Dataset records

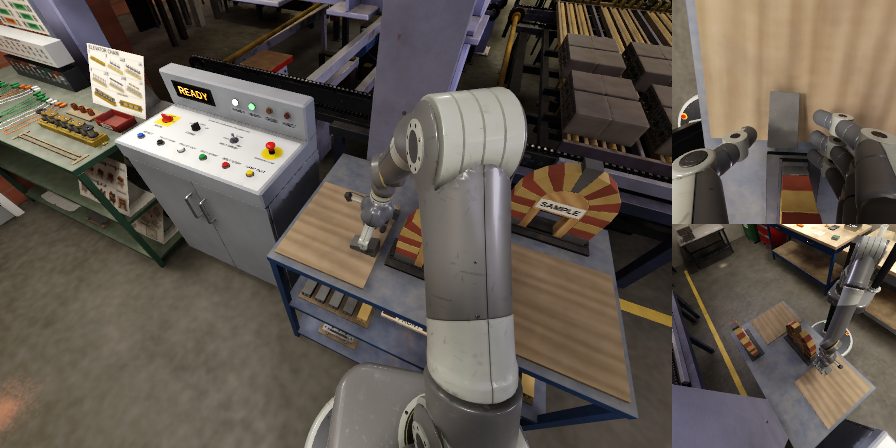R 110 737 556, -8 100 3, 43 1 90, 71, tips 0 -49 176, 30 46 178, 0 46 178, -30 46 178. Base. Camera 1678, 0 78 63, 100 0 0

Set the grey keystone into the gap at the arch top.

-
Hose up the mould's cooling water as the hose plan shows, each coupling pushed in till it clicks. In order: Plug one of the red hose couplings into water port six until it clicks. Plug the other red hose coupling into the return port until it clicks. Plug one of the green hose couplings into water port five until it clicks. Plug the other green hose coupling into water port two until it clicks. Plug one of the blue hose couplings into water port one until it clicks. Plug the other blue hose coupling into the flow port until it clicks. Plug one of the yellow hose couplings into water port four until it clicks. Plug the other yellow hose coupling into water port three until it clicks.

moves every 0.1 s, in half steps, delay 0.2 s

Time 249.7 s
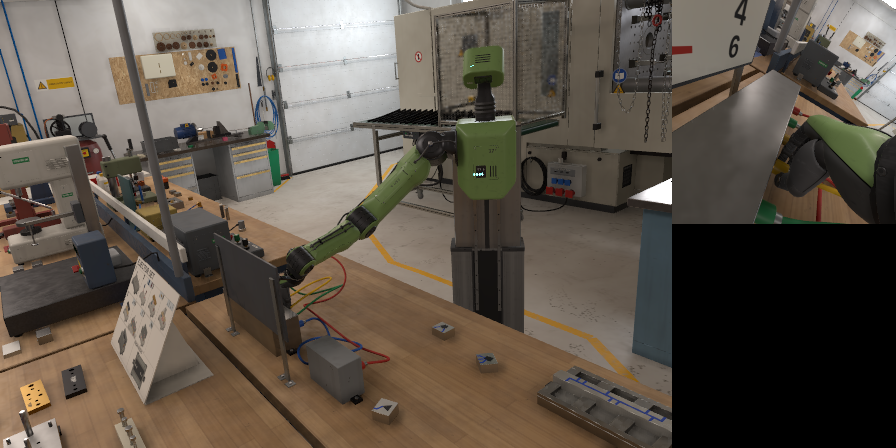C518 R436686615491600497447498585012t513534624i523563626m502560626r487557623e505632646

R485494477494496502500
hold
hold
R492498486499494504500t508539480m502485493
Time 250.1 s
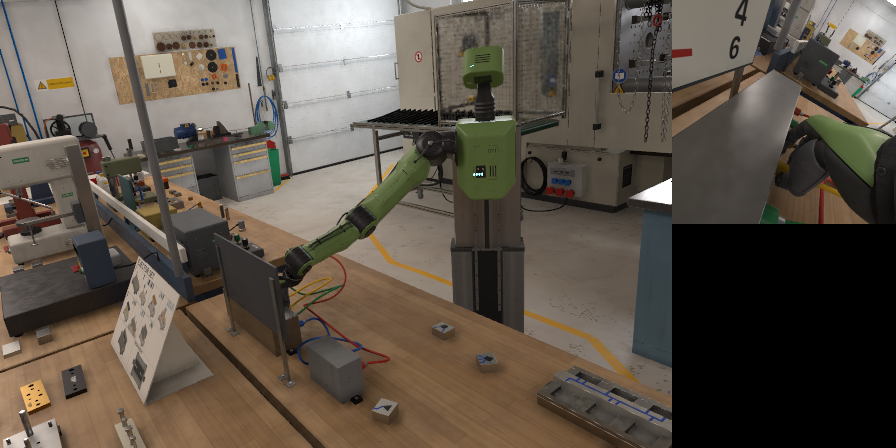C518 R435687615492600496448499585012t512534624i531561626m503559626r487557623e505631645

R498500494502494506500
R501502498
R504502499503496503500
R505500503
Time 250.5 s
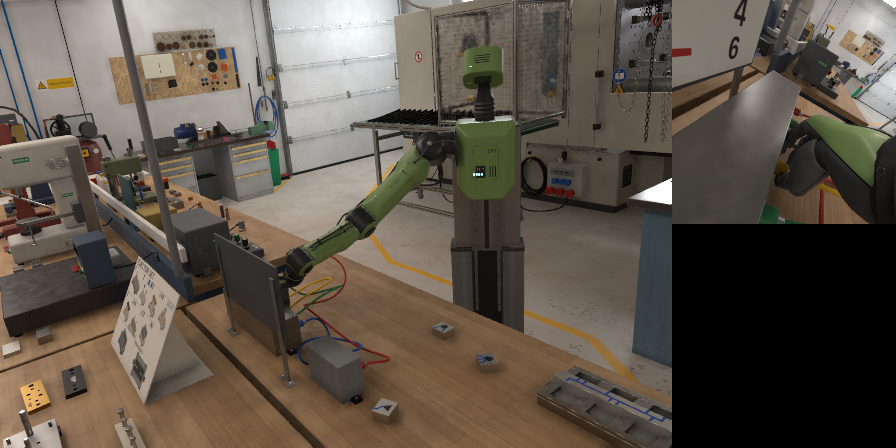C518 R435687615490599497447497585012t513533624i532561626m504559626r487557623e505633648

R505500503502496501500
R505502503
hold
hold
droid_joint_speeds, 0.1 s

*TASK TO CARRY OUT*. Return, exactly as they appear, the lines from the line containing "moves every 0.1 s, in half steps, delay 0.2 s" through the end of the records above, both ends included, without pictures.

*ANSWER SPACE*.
moves every 0.1 s, in half steps, delay 0.2 s

Time 249.7 s
C518 R436686615491600497447498585012t513534624i523563626m502560626r487557623e505632646

R485494477494496502500
hold
hold
R492498486499494504500t508539480m502485493
Time 250.1 s
C518 R435687615492600496448499585012t512534624i531561626m503559626r487557623e505631645

R498500494502494506500
R501502498
R504502499503496503500
R505500503
Time 250.5 s
C518 R435687615490599497447497585012t513533624i532561626m504559626r487557623e505633648

R505500503502496501500
R505502503
hold
hold
droid_joint_speeds, 0.1 s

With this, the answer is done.